Transfer learning model for cash-instrument prediction adopting a Transformer derivative

Abstract

Investors aiming for high market returns must accurately predict the prices of various cash instruments. However, making accurate predictions is challenging due to the complex cyclic and trending characteristic of markets, characterized by high volatility and unpredictable fluctuations. Furthermore, many studies overlook how interactions between different markets affect price movements. To address these problems, this research introduces a deep transfer-learning approach derived from the Transformer model, named the rotary-positional encoding autocorrelation Transformer (RAT).
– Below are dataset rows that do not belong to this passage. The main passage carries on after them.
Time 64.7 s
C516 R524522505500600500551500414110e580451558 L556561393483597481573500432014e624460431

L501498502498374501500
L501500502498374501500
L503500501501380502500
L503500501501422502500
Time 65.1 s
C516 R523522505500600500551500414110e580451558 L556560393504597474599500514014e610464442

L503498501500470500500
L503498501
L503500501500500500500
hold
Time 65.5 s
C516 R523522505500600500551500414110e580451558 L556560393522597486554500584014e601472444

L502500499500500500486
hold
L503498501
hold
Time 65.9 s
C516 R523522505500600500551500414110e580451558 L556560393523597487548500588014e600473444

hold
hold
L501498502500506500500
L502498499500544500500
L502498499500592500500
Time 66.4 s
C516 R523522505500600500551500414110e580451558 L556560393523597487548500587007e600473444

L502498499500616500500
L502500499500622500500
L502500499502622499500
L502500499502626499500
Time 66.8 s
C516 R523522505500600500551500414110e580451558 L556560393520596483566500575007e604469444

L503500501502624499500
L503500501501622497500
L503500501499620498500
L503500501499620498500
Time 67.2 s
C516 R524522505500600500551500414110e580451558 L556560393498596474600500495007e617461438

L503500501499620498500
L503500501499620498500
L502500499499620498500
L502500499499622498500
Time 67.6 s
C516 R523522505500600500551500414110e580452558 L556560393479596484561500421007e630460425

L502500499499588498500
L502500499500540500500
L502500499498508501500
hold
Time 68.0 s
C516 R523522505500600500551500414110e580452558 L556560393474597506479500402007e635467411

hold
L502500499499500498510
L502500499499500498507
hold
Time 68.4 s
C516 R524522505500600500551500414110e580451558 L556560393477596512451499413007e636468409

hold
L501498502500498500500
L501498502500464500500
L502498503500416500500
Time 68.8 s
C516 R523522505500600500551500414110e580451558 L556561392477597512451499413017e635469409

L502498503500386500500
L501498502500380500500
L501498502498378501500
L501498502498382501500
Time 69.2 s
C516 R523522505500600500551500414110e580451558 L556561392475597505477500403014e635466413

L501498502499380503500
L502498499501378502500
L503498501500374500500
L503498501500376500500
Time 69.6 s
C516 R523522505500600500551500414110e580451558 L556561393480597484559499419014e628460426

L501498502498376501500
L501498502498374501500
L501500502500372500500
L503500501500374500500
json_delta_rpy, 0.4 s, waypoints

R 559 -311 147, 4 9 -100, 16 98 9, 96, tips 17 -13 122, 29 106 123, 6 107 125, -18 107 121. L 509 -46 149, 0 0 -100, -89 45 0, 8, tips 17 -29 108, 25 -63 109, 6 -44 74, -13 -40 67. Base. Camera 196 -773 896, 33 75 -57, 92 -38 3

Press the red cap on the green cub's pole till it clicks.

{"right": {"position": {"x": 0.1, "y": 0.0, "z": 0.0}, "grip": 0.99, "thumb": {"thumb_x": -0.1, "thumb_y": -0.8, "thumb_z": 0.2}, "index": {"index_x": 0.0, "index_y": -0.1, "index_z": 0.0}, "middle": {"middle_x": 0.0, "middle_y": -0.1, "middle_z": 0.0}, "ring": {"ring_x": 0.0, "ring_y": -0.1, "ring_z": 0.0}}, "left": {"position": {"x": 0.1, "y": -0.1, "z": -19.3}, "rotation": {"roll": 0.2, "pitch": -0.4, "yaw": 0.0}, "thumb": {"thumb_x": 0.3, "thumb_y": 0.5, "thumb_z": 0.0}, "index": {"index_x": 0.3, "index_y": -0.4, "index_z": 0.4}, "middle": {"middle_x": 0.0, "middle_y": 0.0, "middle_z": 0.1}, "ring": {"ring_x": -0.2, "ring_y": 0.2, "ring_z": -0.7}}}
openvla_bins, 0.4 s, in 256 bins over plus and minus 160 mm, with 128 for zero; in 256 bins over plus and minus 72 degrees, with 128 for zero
Unlike traditional methods, the RAT employs autocorrelation instead of self-attention to more effectively capture periodic features, while rotary-positional encoding preserves both the absolute and relative positioning within sequences to enhance trend understanding. Through transfer learning, the RAT model extracts deep features from a source domain and applies them to a target domain, demonstrating superior performance over LSTM, CNN-LSTM, gated recurrent units (GRUs), and Transformer models in multi-day predictions across 12 cash-instrument datasets. It achieved a substantial increase in accuracy, with a 35.83% reduction in mean squared error (MSE), a 23.95% reduction in mean absolute error (MAE), and a 32.63% increase in the coefficient of determination (R2). This study validates the RAT model's effectiveness in predicting financial instrument prices.